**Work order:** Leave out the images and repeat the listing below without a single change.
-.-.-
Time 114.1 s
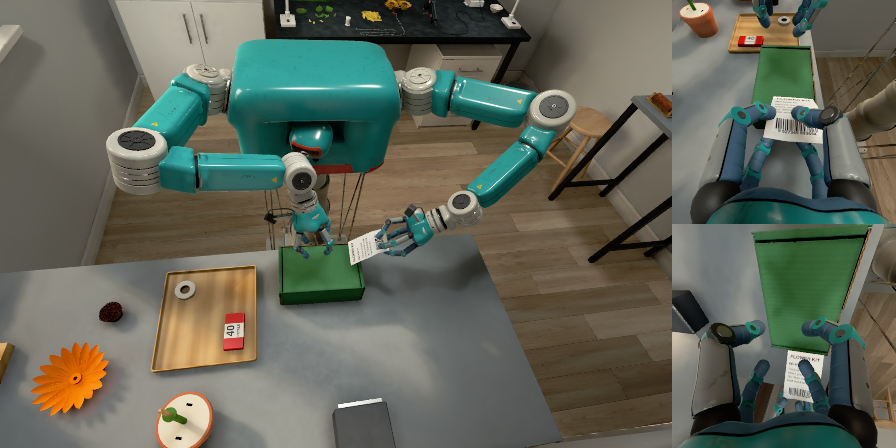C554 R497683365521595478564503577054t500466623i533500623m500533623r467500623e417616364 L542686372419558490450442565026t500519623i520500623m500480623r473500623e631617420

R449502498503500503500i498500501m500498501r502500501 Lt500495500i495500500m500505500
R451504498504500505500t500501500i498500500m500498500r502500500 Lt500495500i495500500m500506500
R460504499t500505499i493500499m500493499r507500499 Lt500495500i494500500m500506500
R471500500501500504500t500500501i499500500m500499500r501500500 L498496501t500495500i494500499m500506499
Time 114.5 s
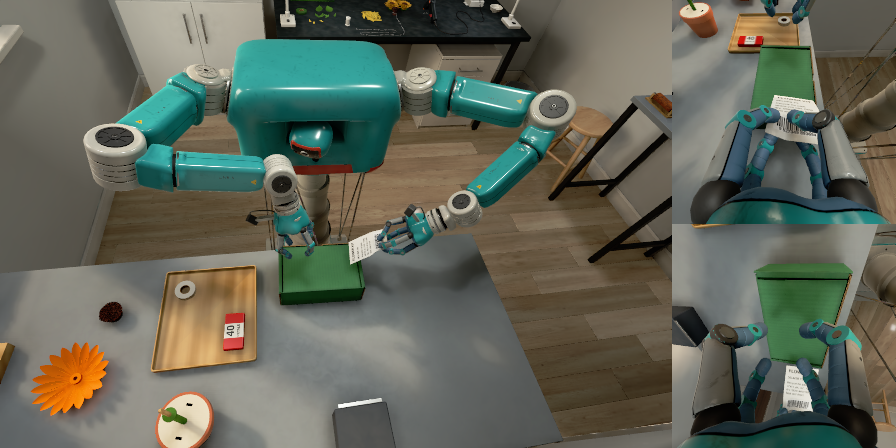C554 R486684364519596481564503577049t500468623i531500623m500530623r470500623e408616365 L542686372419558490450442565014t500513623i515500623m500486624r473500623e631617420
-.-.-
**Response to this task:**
Time 114.1 s
C554 R497683365521595478564503577054t500466623i533500623m500533623r467500623e417616364 L542686372419558490450442565026t500519623i520500623m500480623r473500623e631617420

R449502498503500503500i498500501m500498501r502500501 Lt500495500i495500500m500505500
R451504498504500505500t500501500i498500500m500498500r502500500 Lt500495500i495500500m500506500
R460504499t500505499i493500499m500493499r507500499 Lt500495500i494500500m500506500
R471500500501500504500t500500501i499500500m500499500r501500500 L498496501t500495500i494500499m500506499
Time 114.5 s
C554 R486684364519596481564503577049t500468623i531500623m500530623r470500623e408616365 L542686372419558490450442565014t500513623i515500623m500486624r473500623e631617420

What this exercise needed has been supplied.